Pubdate: Thu, 02 Feb 2006
Source: Bangor Daily News (ME)
Copyright: 2006 Bangor Daily News Inc.
Contact:  http://www.bangornews.com/
Details: http://www.mapinc.org/media/40
Author: Robert Sharpe

"HARD DRUGS" VS "SOFT DRUGS" - MAKE THE DISTINCTION

There is a middle ground between drug prohibition and blanket 
legalization. Switzerland's heroin maintenance trials have been shown 
to reduce disease, death and crime among chronic users. Addicts would 
not be sharing needles if not for zero-tolerance laws that restrict 
access to clean syringes, nor would they be committing crimes if not 
for artificially inflated black-market prices. Heroin maintenance 
pilot projects are under way in Canada, Germany, Spain and the 
Netherlands. If expanded, prescription heroin maintenance would 
deprive organized crime of a core client base. This would render 
illegal heroin trafficking unprofitable and spare future generations addiction.

Marijuana should be taxed and regulated like alcohol, only without 
the ubiquitous advertising. Separating the hard- and soft-drug 
markets is critical. As long as marijuana distribution remains in the 
hands of organized crime, consumers of the most popular illicit drug 
will continue to come into contact with sellers of hard drugs such as 
cocaine.
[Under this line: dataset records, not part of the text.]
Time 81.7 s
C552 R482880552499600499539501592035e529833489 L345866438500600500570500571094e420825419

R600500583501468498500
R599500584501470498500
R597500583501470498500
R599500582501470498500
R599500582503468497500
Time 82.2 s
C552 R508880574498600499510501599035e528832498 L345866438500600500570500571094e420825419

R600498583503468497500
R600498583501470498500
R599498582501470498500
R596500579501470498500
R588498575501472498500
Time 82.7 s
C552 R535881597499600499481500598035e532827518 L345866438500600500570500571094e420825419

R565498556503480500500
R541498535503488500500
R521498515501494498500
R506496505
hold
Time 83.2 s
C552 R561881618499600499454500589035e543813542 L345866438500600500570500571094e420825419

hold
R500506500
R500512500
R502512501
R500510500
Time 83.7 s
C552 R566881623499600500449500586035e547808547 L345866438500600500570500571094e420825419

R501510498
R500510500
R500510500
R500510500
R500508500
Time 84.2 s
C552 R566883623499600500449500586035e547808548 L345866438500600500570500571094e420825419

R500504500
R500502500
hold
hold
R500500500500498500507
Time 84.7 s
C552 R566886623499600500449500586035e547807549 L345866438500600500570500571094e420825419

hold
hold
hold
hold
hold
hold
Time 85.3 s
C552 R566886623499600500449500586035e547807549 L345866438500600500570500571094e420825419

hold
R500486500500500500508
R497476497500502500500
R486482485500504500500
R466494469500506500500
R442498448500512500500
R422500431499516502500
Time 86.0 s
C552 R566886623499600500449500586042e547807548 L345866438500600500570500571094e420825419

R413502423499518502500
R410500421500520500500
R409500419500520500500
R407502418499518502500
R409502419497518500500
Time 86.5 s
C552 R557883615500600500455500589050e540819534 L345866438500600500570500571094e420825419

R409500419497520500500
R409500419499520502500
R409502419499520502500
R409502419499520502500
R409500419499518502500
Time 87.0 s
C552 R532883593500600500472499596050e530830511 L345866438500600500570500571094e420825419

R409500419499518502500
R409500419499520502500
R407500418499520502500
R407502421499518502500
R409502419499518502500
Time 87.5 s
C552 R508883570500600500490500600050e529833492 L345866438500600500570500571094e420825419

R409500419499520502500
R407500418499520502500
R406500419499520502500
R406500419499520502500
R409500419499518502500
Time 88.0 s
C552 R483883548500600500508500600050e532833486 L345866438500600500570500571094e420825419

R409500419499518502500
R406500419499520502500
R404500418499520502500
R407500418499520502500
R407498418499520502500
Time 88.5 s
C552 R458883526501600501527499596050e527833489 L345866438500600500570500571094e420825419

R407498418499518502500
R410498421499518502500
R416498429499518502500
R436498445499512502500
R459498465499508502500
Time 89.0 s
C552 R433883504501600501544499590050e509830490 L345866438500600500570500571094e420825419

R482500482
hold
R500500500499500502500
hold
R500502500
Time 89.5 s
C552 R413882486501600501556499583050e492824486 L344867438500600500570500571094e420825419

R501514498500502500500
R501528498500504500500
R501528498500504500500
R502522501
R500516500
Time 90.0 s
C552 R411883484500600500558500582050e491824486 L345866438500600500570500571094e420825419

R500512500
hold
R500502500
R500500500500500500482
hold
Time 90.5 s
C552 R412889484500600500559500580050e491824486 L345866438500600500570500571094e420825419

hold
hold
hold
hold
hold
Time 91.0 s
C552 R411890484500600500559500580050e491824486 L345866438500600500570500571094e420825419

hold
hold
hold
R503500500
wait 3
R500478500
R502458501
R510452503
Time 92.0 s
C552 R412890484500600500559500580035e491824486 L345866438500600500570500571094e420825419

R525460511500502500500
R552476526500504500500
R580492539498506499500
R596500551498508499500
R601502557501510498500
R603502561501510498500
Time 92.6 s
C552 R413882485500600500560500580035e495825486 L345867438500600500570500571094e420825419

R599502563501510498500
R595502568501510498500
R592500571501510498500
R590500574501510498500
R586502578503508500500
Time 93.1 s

This "gateway" is the direct result of a fundamentally 
flawed policy. Given that marijuana is arguably safer than legal 
alcohol, it makes no sense to waste tax dollars on failed policies 
that finance organized crime and facilitate the use of hard drugs.

Robert Sharpe,

MPA Policy analyst Common Sense for Drug Policy Washington, D.C.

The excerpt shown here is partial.